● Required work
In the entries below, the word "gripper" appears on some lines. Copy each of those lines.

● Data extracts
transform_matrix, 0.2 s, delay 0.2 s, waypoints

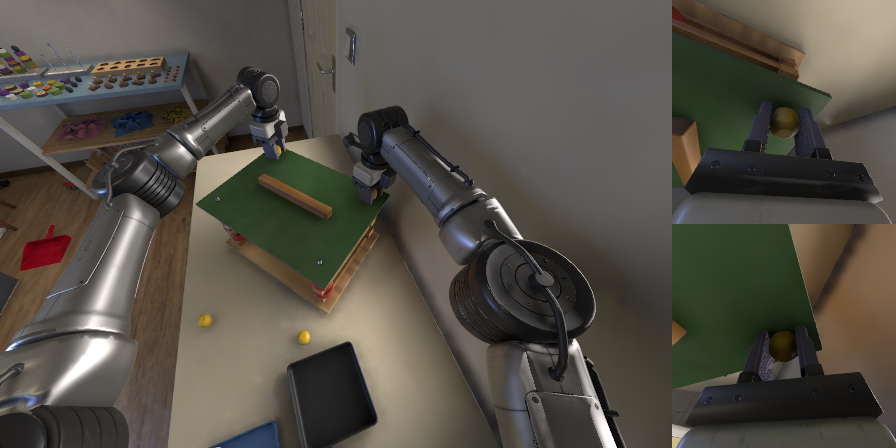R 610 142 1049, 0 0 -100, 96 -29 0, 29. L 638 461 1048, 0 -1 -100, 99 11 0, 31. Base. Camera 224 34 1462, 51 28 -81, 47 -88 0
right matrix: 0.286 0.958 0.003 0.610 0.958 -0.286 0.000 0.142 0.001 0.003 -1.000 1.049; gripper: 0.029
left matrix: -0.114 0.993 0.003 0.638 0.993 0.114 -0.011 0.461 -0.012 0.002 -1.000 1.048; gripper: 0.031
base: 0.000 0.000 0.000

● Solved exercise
right matrix: 0.286 0.958 0.003 0.610 0.958 -0.286 0.000 0.142 0.001 0.003 -1.000 1.049; gripper: 0.029
left matrix: -0.114 0.993 0.003 0.638 0.993 0.114 -0.011 0.461 -0.012 0.002 -1.000 1.048; gripper: 0.031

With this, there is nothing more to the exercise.